Dutch Royals to come back to Lech this year

The Dutch Royal family have said they will continue to have their winter holiday in Lech in Austria despite the accident that left Prince Johan Friso in a coma.

The Prince was buried in an avalance while skiing off piste with a friend.

But the Royal family have said that they still plan to come to Austria as before according to Lech Bürgermeister Ludwig Muxel.

He said the family themselves had informed him of their decision and he said he was sure they would talk about what had happened when they arrived.

Prince Friso, who is being treated at a London hospital following the ski accident in Lech, in Austria, has recently shown a slight improvement.

However, in a statement, the Dutch Royal House said ‘it will take many months before there is more clarity’ about the prince’s chances of recovery.

It gave no further details, but urged the media ‘to continue to respect the privacy of the family.’

Queen Beatrix’s 44-year-old middle son, who gave up his right to the throne a decade ago, was skiing off-piste when he was caught in an avalanche.

The accident, in which the Prince was trapped under the snow for 25 minutes before he was pulled out unconscious, attracted considerable media attention at the time.

His doctors said his brain was starved of oxygen while he was buried which resulted in a cardiac arrest that lasted 50 minutes.

The accident occurred as Prince Friso was skiing with a childhood friend from the alpine village that the Dutch royal family had been visiting each winter for years.

The friend was carrying an avalanche ‘air bag’ and escaped without serious injury.
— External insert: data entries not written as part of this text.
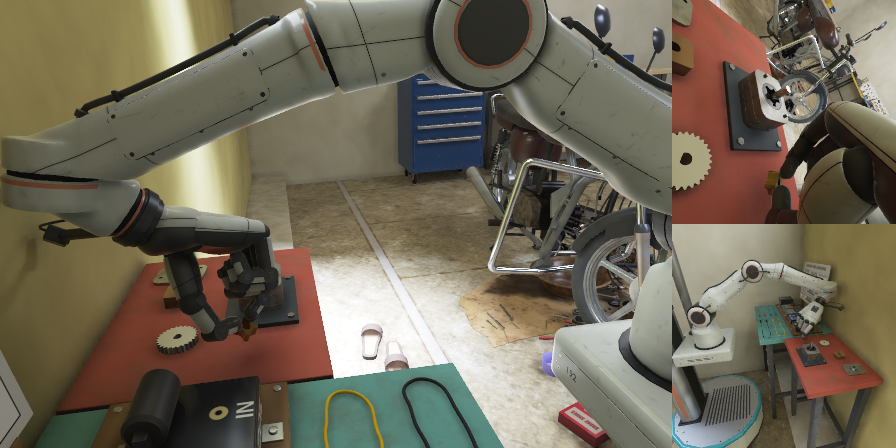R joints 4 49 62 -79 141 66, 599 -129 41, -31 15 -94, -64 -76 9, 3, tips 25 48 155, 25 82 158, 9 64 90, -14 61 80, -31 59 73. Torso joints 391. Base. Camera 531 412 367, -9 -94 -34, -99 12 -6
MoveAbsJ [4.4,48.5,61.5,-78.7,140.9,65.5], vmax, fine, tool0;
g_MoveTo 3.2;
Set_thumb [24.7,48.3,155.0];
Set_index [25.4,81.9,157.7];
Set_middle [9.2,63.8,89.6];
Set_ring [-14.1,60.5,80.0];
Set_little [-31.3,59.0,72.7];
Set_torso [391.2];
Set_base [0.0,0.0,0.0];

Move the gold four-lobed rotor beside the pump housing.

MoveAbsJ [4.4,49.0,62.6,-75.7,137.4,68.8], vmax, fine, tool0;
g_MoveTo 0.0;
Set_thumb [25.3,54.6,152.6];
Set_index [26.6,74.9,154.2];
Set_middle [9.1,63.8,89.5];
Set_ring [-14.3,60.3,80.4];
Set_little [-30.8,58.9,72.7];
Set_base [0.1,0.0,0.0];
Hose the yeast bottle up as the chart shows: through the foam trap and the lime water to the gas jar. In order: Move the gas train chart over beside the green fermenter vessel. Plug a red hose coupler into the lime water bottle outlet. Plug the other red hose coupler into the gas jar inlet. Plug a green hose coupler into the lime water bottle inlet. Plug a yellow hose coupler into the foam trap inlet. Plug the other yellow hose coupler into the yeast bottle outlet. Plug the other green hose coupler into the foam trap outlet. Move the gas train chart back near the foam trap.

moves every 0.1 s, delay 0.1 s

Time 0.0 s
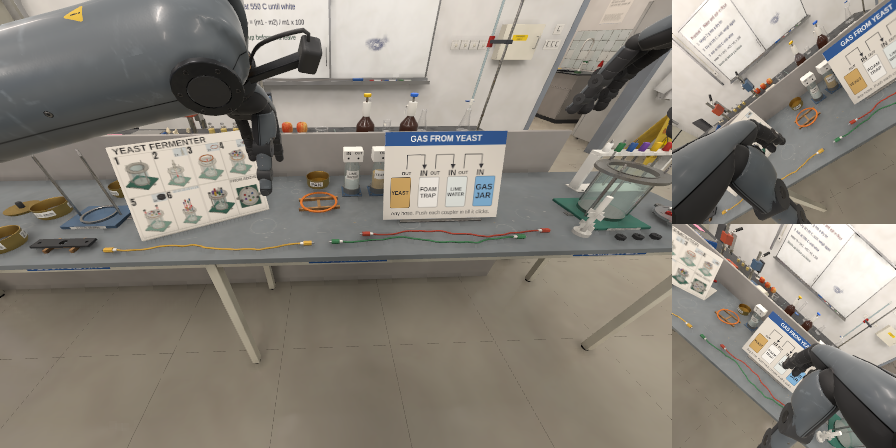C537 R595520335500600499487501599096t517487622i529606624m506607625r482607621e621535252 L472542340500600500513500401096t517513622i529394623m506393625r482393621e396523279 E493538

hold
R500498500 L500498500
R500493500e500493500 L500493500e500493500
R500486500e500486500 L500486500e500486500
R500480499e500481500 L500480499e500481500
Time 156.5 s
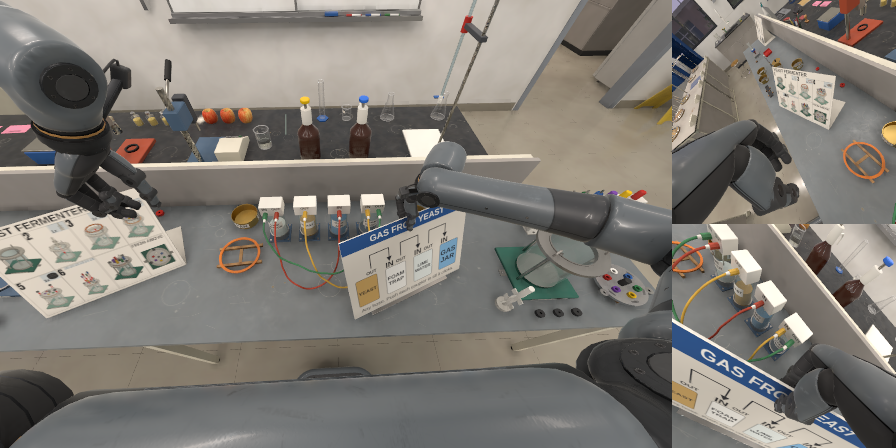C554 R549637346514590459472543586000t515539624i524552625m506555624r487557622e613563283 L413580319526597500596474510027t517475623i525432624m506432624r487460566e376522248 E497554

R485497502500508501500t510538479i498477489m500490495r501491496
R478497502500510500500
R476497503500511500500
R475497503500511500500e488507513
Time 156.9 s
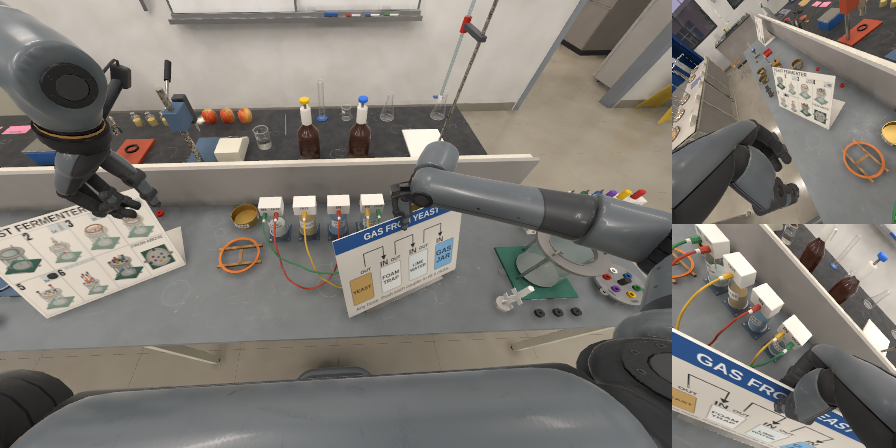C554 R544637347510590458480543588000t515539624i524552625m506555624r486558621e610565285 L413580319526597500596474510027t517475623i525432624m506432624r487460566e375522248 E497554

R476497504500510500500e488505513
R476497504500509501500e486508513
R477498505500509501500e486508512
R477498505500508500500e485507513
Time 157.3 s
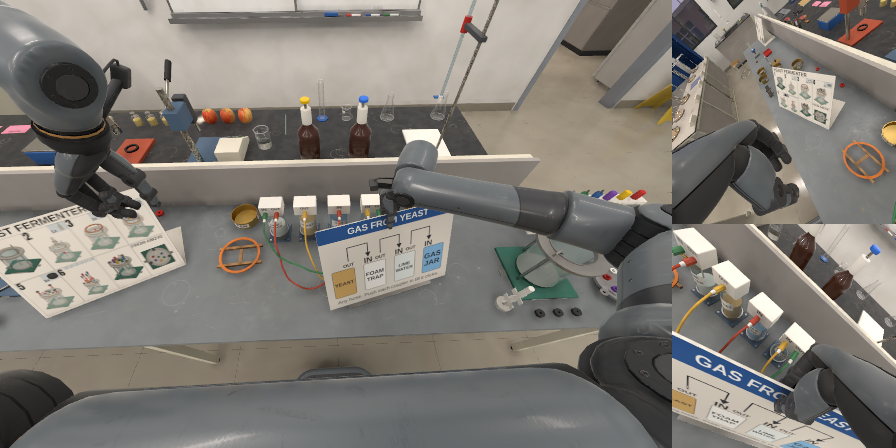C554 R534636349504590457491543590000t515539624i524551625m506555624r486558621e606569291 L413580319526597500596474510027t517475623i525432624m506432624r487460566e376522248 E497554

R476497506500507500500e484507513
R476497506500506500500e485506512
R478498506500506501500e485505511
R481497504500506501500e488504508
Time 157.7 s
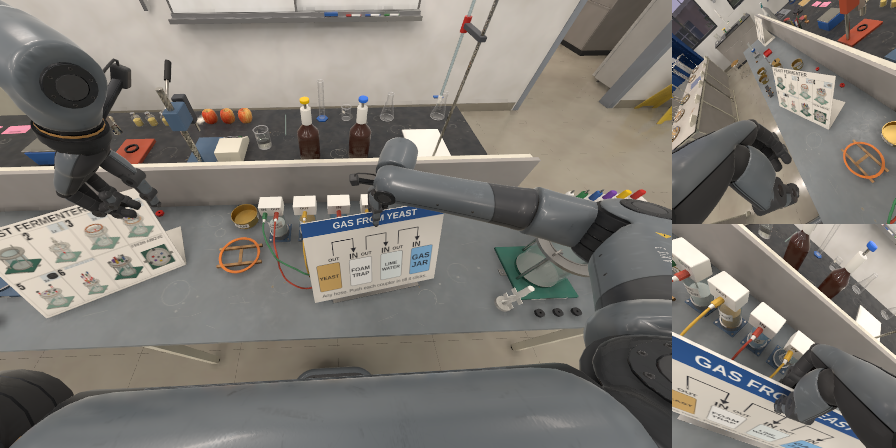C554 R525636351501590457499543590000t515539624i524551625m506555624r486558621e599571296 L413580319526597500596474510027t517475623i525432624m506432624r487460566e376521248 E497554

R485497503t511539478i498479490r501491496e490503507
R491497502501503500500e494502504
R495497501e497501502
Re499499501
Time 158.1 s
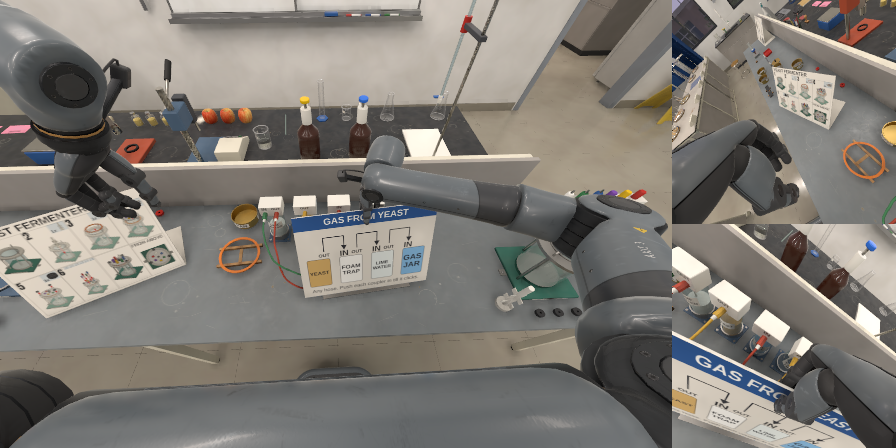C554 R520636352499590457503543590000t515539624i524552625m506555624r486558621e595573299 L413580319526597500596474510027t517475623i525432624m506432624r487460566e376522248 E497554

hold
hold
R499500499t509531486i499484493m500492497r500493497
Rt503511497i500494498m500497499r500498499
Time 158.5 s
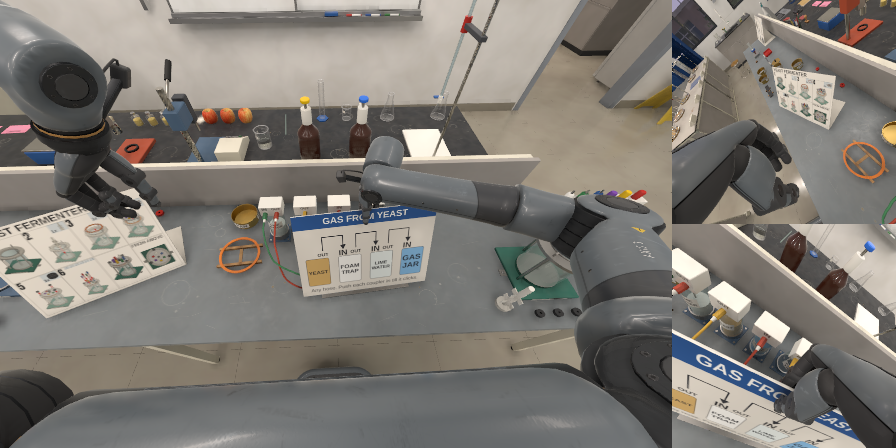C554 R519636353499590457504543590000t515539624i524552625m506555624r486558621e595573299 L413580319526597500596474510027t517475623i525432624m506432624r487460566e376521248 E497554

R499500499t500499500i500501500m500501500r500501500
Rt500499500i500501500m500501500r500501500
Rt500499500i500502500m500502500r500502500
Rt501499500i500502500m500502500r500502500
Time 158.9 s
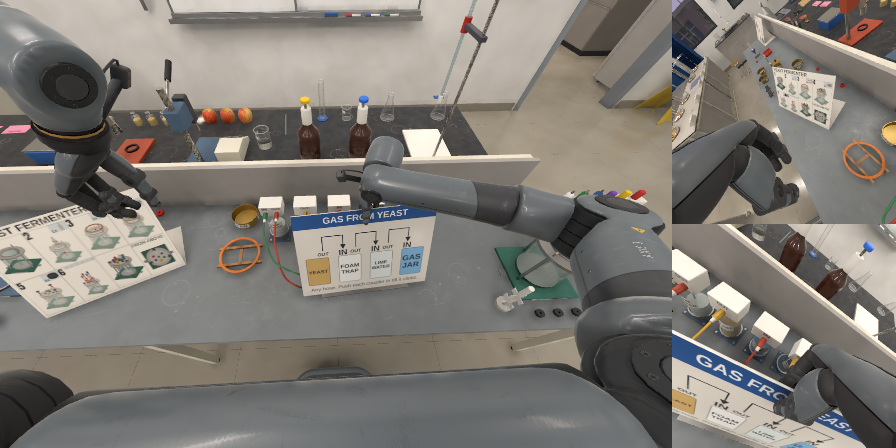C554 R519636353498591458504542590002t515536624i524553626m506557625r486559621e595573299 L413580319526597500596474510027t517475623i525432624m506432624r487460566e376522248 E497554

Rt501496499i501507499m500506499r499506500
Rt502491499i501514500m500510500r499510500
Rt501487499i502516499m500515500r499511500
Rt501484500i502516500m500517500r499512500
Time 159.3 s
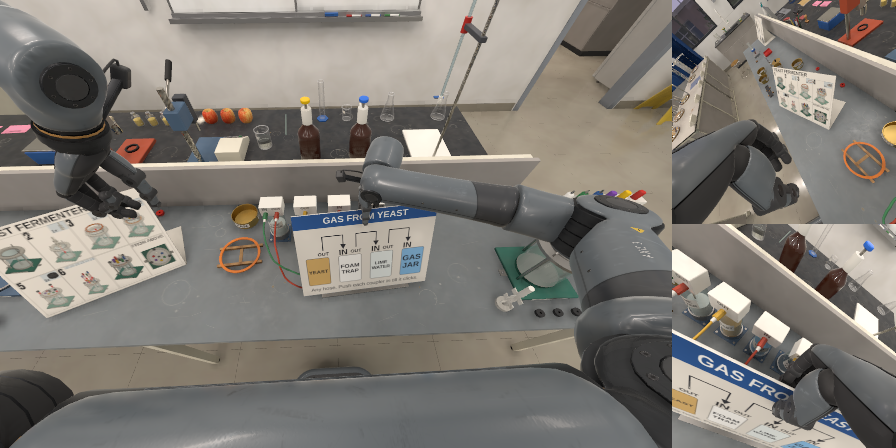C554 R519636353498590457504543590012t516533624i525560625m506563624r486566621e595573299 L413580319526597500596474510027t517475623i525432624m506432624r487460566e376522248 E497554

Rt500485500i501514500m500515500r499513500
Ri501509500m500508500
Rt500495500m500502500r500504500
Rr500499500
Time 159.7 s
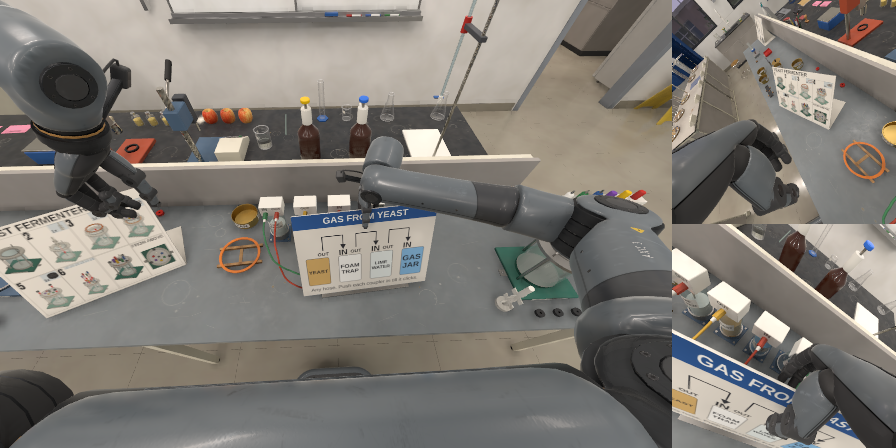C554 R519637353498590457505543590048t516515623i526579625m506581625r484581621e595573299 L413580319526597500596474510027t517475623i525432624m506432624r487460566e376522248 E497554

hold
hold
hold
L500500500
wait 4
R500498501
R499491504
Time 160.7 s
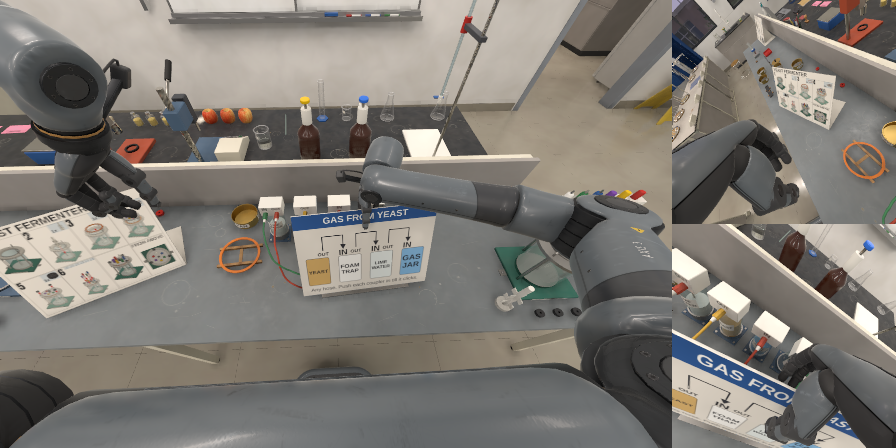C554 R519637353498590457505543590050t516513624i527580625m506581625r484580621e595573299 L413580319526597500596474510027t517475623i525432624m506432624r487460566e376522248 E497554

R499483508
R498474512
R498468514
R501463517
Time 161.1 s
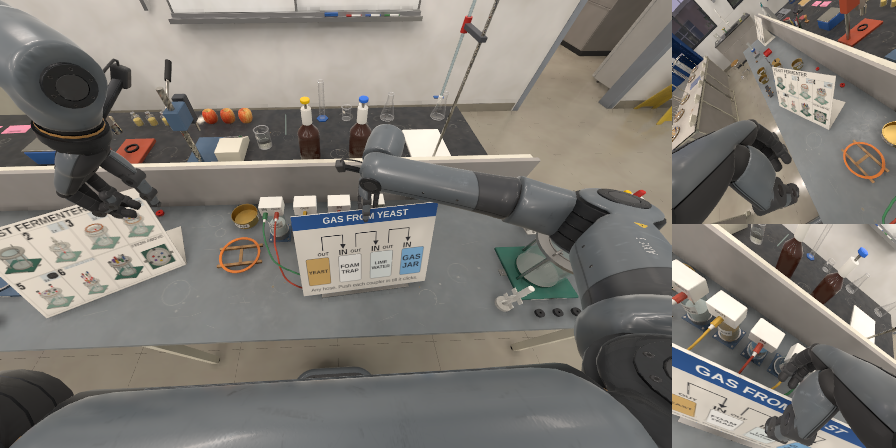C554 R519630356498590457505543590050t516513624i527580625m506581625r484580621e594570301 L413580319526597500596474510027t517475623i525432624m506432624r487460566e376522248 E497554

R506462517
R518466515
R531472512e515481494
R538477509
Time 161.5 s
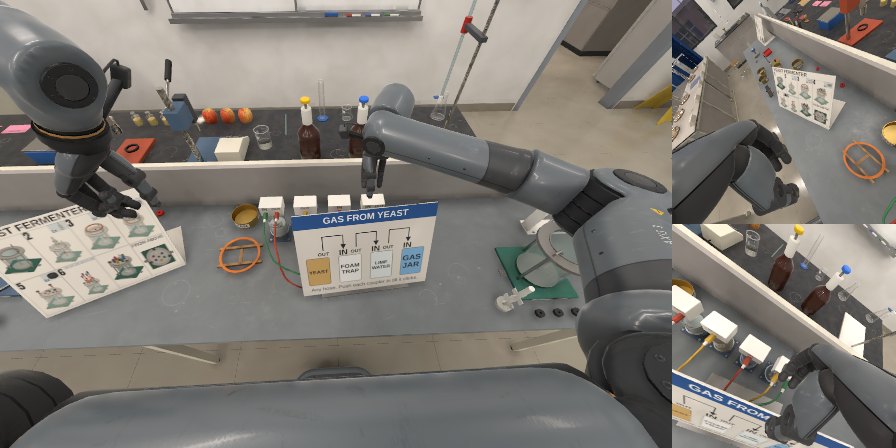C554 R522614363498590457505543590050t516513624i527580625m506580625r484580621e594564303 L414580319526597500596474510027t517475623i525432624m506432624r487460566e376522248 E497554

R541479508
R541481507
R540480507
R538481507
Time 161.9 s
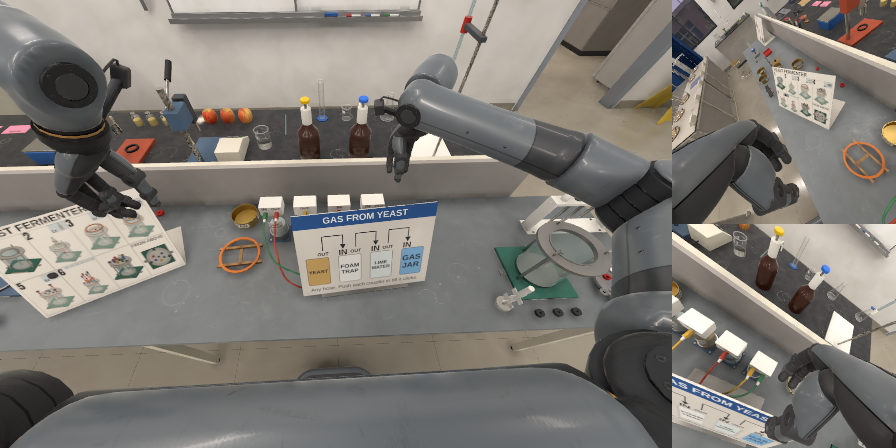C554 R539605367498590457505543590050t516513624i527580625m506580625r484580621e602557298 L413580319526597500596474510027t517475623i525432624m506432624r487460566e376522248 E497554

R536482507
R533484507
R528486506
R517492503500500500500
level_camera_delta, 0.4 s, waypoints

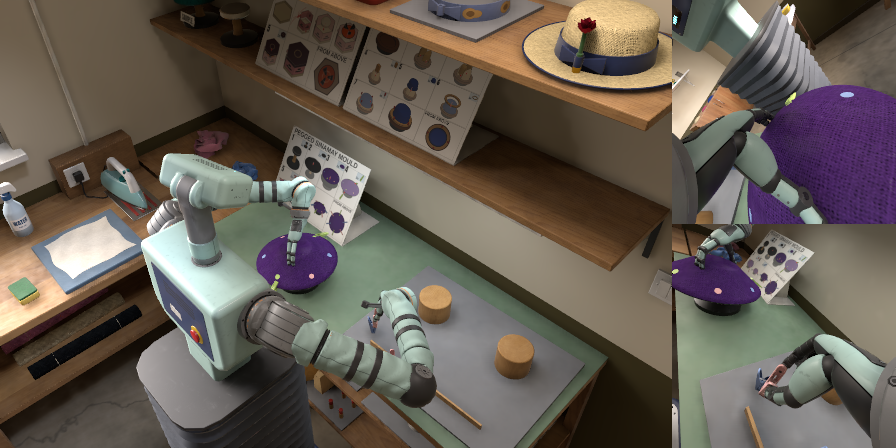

Friso was found after 25 minutes with the help of a signaling device he was carrying and was flown by helicopter to an Innsbruck clinic.

Following the accident his condition was at first described as ‘stable but life-threatening’, and the queen and his wife came to be by his side.

Prince Friso, whose older brother is Crown Prince Willem-Alexander, asked for permission in 2003 to marry Mabel Wisse Smit, Dutch media published details of her relationship with mobster Klaas Bruinsma, who was shot and killed in 1991 in front of the Amsterdam Hilton hotel.

Following the revelations, the couple decided not to get official permission for their marriage.

The couple publicly acknowledged having been ‘naive and incomplete’ during her vetting process before joining the royal family. Then-Prime Minister Jan Peter Balkenende signalled he could not recommend the marriage to parliament for approval.

They married anyway, a decision that meant Friso’s removal from the line of succession.

The couple are still part of Beatrix’s family and attend important royal functions.

Mabel has been granted the title ‘Princess Mabel’ and Friso has an array of noble titles, including ‘Prince of Oranje-Nassau’ – but not ‘Prince of the Netherlands’.

Prince Friso most recently worked as financial director at Urenco, the European uranium-enrichment consortium.